Young Children's Perceptions of Mathematics in Problem-Solving Environments
Megan Loef Franke, Deborah A. Carey
Thirty-six first graders from 2 different school systems participated in individual interviews to determine the children's stated perceptions regarding what it means to engage in mathematics and the rationale and conditions under which they held such perceptions. These children were in classrooms that reflected the spirit of the current reform movement in mathematics education. Generally, the children perceived of mathematics as a problem-solving endeavor in which many different strategies are considered viable and communicating mathematical thinking is an integral part of the task.

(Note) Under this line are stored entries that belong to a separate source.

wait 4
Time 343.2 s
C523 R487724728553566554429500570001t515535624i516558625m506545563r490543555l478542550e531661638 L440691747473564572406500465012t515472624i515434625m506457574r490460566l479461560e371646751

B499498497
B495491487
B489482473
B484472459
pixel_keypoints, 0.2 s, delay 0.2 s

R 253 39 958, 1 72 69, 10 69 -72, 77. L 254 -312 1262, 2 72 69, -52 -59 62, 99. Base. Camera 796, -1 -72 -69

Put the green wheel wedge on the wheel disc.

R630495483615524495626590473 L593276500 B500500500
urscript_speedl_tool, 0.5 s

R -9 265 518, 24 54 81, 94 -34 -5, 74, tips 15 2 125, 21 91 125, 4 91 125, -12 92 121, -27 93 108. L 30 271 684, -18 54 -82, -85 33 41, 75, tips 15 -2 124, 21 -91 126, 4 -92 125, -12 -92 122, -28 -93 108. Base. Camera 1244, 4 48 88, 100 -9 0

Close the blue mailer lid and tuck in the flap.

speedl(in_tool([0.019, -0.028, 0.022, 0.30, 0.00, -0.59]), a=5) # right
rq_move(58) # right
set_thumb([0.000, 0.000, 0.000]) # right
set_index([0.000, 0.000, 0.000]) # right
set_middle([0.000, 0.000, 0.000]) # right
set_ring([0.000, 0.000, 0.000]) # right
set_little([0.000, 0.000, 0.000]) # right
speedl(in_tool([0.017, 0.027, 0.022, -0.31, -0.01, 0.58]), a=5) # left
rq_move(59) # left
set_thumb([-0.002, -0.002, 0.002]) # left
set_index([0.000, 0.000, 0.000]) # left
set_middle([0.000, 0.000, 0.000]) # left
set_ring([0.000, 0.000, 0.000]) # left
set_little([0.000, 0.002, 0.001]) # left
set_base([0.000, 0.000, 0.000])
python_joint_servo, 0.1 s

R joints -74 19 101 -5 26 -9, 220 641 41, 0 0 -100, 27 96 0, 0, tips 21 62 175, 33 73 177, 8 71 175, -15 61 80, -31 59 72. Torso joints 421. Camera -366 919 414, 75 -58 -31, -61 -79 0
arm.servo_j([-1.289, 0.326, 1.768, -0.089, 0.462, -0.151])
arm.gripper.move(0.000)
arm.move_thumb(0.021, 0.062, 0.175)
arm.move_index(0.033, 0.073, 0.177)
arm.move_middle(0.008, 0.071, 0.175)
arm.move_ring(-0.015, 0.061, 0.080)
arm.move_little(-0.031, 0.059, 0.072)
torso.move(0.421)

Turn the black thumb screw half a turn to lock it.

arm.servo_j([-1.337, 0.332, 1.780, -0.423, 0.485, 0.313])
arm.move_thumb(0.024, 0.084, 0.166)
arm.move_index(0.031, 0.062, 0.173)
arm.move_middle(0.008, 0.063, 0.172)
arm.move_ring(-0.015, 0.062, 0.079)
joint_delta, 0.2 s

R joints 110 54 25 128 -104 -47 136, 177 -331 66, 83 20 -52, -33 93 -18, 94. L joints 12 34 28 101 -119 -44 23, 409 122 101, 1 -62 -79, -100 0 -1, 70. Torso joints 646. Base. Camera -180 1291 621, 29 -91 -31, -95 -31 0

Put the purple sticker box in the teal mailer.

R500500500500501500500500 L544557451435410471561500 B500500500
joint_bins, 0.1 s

The children recognized and accepted a variety of solution strategies, with many of the children valuing all solutions equally and assuming a shared responsibility with the teacher for their mathematics learning. Children had varying perceptions of what it meant to succeed in mathematics, but success was not determined by speed and accuracy. As we begin to understand children's perceptions of mathematics as they participate in reform-minded mathematics classrooms, we become aware of issues concerning the impact of the children's perceptions on both the development of their future perceptions and their mathematics learning.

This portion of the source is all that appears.